Most investors self-identify as having a long-term orientation. But actions speak louder than words. The focus on short-term data continues to drive markets.

All companies go through difficult times and market overreactions can provide opportunities for long-term investors.

Bapcor (ASX: BAP) Earnings weakness exacerbated by management turmoil

We lower our fair value estimate for shares in narrow moat Bapcor by 9% to $7.30 per share. However, the shares have dropped significantly and are trading at close to a 40% discount to our fair value.

The retail business is taking longer to recover than expected, margins in wholesale are under pressure, and the “Better than Before” program has made things worse than before. Senior management instability has also brought unnecessary turmoil to a business already struggling to win over investors.

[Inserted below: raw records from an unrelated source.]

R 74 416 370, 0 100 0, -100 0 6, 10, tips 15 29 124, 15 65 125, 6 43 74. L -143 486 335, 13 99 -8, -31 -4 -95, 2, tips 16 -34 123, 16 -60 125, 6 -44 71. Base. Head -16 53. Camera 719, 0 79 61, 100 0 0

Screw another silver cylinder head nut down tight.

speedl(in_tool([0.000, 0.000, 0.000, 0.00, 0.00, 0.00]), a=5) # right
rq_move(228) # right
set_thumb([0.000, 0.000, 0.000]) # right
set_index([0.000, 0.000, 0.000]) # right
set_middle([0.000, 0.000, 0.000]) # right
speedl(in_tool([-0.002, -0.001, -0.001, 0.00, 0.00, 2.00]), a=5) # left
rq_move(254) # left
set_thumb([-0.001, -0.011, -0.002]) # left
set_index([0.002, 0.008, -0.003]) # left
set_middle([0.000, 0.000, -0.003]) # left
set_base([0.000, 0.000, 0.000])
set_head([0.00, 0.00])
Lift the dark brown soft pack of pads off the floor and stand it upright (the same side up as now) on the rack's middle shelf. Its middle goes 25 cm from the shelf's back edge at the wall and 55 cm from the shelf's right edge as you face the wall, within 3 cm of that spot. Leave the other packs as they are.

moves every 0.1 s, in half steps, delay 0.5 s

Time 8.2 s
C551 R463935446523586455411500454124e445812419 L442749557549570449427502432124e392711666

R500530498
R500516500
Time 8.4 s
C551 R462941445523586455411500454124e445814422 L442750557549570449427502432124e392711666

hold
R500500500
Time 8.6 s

The company now expects second-half net profit to be lower than the first, with fiscal 2024 underlying net profit guidance of $93 million to $97 million. We lower our fiscal 2024 net profit after tax forecast by 20% to $96 million—a 23% decline from fiscal 2023. It appears the recovery is going to take longer than we previously anticipated. We lower our fiscal 2025 net profit after taxes (“NPAT”) forecast by 20% to $123 million—marginally below fiscal 2023 NPAT.

The uncertainty of who will steer Bapcor back to growth is exacerbating earnings weakness. Paul Dumbrell was set to take the helm from May 1, 2024, following the departure of the previous CEO, Noel Meehan. But at the eleventh hour, Dumbrell decided not to join—with little detail on why. A new search for a permanent CEO begins.

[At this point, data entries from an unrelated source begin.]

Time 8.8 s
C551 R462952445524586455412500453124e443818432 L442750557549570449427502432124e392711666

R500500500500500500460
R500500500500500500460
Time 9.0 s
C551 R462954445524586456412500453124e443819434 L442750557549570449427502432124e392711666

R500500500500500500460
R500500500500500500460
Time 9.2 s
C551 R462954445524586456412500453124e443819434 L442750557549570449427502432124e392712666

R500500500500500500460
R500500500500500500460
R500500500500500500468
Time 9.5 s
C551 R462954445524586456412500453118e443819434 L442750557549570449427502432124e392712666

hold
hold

Despite management turnover, we continue to think Bapcor’s strategy and competitive position remain intact, including its narrow economic moat. We expect continued share gains in trade as Bapcor’s network flexes its competitive advantages across the diverse fleet of vehicles on Australian roads. Bapcor can provide a broader range of (often slow-moving) parts in a timelier manner than smaller competitors.

We think the share price fall of over 20% is a severe overreaction to the trading update, presenting an opportunity to be greedy when others are fearful. Despite the near-term volatility, the underlying dynamics in automotive spare parts remain positive, and we expect consumer demand for discretionary goods to revert to trend levels in the longer term.

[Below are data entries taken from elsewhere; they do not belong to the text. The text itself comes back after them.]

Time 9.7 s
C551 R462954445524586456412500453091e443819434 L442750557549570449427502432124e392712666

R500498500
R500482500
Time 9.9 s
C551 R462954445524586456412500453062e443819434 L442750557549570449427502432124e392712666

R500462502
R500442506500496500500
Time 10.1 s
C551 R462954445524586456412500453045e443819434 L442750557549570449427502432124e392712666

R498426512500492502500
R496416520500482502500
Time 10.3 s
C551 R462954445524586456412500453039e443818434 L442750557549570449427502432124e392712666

Endeavour (ASX: EDV): Weak sales momentum masks relative outperformance

Some of wide-moat Endeavour’s customers are struggling, and sales growth is below our long-term trend estimate. An earlier Easter break supported group sales of 2% in the third quarter of fiscal 2024. Normalizing for the Easter boost, group sales of only 1% are tracking with our muted fiscal 2024 forecast.

In the June quarter, sales growth is still hovering at around 1%. However, we expect consumer demand for discretionary items to pick up in fiscal 2025, including liquor, out-of-home meals, and entertainment. Key drivers are wage growth, meaningful tax cuts, and potential interest rate cuts. For more details on near-term drivers for the retailing sector, please refer to our Retailing Industry Pulse published on March 26, 2024.

For fiscal 2024, we expect group sales to increase by 2% before momentum recovers, with tax cuts taking effect from early fiscal 2025. Adjusted for an additional trading week in fiscal 2024, we forecast group sales to increase by 6%. Our long-term average sales growth forecast is unchanged at 4% per year.

Consumers are buying less frequently and trading down. For example, following supplier-led price hikes, French champagne is less in vogue, with sparkling wine substituting. However, not all cohorts are experiencing the same cost-of-living pressures.

The baby boomer generation and consumers without meaningful mortgage or rental obligations spend more freely, while others have reined in unnecessary expenses. Endeavour’s largest liquor competitor, Coles, paints a similar picture.

While Endeavour increased its liquor retail sales by 2% in the quarter, Coles’ liquor declined by 2% in the March quarter—both figures unadjusted for Easter. We infer Endeavour is taking market share, underpinned by the low price perception its Dan Murphy’s brand has with consumers.

Shares trade at a 14% discount to our unchanged $6.10 fair value estimate despite our relatively cautious view on the medium-term outlook for its hotels segment.